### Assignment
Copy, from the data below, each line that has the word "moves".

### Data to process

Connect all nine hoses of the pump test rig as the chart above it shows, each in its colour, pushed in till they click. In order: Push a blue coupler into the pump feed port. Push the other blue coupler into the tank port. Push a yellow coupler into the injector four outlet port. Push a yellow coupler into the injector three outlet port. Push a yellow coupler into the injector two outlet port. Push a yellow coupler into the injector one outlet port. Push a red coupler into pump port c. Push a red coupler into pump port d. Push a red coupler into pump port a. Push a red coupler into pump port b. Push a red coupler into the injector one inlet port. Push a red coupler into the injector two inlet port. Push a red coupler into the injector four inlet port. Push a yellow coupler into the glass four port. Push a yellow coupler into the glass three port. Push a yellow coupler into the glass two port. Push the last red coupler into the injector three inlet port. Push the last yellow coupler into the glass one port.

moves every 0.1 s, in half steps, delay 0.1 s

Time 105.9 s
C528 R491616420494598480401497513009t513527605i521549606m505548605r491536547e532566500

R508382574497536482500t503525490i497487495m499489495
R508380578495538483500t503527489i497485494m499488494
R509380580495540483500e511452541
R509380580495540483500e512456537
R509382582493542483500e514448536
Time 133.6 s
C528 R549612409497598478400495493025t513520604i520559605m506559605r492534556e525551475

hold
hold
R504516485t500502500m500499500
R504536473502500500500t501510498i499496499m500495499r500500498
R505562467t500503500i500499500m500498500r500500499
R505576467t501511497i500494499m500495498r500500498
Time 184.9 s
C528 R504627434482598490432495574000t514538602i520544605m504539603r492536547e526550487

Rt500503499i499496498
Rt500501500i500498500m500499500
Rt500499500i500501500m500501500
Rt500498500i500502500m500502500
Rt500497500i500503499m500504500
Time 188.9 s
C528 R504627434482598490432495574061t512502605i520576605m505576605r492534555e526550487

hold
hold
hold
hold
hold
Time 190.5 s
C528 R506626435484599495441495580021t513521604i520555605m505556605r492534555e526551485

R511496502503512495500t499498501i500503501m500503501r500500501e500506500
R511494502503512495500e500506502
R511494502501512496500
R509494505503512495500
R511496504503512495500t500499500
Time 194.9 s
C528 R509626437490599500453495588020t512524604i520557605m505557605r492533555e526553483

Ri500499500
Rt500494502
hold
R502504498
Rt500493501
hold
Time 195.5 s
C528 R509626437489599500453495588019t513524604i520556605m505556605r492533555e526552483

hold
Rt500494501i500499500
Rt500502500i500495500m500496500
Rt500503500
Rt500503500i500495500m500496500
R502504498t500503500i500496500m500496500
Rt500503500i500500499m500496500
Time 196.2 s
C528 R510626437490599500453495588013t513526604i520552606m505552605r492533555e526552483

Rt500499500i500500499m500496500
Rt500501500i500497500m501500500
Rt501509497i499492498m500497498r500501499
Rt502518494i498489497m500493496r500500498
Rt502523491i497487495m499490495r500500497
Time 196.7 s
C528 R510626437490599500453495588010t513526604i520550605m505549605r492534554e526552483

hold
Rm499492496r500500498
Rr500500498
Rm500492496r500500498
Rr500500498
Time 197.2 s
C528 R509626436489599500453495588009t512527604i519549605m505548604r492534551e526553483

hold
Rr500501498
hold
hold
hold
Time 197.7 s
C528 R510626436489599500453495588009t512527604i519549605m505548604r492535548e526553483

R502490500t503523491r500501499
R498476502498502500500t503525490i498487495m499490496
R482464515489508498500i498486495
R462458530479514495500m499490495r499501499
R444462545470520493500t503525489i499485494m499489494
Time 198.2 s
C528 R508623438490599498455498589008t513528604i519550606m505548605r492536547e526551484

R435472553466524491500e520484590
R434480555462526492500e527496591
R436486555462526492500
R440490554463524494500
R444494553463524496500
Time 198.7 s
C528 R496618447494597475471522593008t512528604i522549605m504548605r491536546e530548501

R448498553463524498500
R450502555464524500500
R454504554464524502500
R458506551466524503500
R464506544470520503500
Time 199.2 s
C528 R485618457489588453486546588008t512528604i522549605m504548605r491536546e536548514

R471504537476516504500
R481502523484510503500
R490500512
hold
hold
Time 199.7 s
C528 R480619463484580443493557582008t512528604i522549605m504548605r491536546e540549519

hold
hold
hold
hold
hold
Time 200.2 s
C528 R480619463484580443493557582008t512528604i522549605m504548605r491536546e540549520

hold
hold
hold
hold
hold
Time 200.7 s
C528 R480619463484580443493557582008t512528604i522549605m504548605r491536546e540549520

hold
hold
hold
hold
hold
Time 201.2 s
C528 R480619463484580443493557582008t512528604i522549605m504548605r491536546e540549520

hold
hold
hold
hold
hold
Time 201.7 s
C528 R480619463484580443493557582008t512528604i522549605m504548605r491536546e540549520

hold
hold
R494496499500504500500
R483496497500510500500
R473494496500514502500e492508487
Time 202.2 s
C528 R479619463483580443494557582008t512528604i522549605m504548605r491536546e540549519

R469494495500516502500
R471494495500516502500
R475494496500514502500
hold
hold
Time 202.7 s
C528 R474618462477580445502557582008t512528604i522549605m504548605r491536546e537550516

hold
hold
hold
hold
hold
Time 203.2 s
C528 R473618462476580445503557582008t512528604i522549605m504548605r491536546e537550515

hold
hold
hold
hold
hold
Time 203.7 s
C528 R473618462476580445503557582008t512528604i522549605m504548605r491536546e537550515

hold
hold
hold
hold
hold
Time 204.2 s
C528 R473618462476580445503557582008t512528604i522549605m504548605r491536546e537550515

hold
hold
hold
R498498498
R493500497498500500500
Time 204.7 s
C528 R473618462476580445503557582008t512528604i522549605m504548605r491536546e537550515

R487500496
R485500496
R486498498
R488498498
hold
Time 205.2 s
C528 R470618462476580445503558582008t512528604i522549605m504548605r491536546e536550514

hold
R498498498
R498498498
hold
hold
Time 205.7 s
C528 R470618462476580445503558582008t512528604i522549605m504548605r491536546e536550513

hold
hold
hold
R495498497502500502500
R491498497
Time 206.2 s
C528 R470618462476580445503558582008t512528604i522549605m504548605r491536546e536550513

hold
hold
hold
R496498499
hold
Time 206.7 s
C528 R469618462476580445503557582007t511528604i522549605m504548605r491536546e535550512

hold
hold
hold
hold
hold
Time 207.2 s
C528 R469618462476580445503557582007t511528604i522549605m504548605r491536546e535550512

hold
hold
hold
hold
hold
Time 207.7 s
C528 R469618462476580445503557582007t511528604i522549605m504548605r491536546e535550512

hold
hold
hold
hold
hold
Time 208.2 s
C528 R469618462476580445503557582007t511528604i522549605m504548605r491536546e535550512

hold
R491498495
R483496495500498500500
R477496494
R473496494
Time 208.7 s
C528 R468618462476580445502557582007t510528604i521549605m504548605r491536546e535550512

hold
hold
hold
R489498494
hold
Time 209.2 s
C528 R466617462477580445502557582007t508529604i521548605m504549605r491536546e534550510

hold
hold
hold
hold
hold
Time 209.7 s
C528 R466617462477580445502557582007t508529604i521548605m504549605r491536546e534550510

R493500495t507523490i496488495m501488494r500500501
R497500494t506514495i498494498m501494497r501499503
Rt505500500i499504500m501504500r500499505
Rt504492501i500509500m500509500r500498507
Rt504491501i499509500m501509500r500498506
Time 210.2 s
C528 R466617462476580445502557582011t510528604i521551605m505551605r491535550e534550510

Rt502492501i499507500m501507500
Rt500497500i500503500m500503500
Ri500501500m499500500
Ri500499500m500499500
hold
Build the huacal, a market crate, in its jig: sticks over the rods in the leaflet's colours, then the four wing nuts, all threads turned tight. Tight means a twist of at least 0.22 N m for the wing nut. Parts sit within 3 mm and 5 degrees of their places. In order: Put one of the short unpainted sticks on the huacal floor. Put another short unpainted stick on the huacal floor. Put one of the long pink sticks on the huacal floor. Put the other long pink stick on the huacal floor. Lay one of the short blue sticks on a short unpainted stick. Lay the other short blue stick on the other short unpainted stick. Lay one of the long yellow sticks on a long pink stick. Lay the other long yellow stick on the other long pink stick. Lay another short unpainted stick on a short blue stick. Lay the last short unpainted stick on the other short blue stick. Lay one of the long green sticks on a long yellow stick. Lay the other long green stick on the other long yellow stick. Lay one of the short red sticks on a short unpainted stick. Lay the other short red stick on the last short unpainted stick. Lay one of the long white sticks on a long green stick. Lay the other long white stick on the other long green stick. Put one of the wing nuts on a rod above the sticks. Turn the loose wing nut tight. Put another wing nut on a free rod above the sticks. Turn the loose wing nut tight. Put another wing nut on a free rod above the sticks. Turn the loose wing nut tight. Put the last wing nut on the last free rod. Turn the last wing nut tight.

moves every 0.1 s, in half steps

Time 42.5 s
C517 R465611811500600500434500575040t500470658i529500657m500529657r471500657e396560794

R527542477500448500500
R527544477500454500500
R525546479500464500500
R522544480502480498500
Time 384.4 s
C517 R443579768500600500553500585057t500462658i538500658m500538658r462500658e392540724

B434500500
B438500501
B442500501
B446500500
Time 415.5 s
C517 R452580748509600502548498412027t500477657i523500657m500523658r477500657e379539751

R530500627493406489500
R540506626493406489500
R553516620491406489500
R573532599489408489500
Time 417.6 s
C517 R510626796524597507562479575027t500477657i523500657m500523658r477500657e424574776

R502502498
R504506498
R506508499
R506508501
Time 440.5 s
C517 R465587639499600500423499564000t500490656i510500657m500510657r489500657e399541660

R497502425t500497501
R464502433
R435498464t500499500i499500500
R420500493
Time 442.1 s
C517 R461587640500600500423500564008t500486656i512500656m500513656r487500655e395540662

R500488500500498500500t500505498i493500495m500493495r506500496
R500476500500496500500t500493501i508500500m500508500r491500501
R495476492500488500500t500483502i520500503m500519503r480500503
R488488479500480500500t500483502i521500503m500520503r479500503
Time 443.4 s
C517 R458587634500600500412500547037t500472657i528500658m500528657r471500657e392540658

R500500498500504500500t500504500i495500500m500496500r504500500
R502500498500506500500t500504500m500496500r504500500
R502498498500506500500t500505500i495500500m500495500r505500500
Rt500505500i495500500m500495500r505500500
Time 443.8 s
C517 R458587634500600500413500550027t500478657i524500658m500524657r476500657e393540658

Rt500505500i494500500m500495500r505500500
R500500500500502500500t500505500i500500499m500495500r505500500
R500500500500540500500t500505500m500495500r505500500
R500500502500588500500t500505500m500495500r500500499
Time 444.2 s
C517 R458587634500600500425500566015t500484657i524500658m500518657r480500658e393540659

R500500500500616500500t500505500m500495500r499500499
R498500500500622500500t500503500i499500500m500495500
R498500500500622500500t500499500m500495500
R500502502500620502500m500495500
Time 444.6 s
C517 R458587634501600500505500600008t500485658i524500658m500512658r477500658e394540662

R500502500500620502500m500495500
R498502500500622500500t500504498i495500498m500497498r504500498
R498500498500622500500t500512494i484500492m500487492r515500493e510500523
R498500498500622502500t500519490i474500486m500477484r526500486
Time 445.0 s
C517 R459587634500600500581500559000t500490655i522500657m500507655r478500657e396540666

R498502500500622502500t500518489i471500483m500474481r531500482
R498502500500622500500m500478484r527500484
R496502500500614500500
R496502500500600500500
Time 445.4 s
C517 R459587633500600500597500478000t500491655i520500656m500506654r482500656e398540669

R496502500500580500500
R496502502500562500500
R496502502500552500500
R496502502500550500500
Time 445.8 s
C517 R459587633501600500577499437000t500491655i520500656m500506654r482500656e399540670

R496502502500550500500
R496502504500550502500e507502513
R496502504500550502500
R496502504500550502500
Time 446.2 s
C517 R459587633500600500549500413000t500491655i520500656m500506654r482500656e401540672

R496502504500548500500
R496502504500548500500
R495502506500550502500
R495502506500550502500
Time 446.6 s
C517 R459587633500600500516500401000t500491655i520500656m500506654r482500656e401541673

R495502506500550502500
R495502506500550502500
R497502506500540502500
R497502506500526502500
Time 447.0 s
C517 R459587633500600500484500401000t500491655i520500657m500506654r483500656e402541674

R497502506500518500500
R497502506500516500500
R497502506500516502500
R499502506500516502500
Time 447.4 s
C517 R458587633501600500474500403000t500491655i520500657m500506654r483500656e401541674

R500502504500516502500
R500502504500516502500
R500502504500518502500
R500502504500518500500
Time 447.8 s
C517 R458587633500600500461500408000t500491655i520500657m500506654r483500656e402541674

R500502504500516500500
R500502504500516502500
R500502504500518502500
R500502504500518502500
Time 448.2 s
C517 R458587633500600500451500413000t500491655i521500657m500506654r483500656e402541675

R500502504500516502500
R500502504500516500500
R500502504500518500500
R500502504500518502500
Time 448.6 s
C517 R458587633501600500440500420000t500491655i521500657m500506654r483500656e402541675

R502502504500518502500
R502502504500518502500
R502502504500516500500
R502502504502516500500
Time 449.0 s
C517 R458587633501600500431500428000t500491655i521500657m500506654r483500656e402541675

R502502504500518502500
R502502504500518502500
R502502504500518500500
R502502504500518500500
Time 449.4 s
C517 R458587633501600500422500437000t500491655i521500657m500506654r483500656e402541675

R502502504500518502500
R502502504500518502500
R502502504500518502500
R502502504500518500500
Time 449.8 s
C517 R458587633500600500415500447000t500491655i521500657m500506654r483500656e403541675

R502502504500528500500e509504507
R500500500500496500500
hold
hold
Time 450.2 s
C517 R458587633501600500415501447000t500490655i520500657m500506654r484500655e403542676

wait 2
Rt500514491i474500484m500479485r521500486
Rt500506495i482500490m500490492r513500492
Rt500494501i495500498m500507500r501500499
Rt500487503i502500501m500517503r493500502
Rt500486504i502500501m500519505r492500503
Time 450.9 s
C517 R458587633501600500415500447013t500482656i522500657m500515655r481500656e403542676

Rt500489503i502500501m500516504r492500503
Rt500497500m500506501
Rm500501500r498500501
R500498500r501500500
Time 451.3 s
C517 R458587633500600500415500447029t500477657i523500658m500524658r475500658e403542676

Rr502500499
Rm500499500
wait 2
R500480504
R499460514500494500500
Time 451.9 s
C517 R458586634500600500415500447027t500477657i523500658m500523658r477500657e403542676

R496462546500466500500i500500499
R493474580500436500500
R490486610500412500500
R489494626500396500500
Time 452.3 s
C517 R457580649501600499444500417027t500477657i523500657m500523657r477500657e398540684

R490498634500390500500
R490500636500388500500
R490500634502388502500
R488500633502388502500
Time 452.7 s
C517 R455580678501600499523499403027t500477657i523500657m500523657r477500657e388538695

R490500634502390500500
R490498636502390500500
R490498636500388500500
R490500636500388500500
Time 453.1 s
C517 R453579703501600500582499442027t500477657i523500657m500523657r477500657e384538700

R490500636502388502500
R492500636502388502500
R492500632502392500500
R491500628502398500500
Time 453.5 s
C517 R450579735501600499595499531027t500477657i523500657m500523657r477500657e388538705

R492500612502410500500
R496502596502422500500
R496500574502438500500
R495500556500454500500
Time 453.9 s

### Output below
moves every 0.1 s, in half steps, delay 0.1 s
moves every 0.1 s, in half steps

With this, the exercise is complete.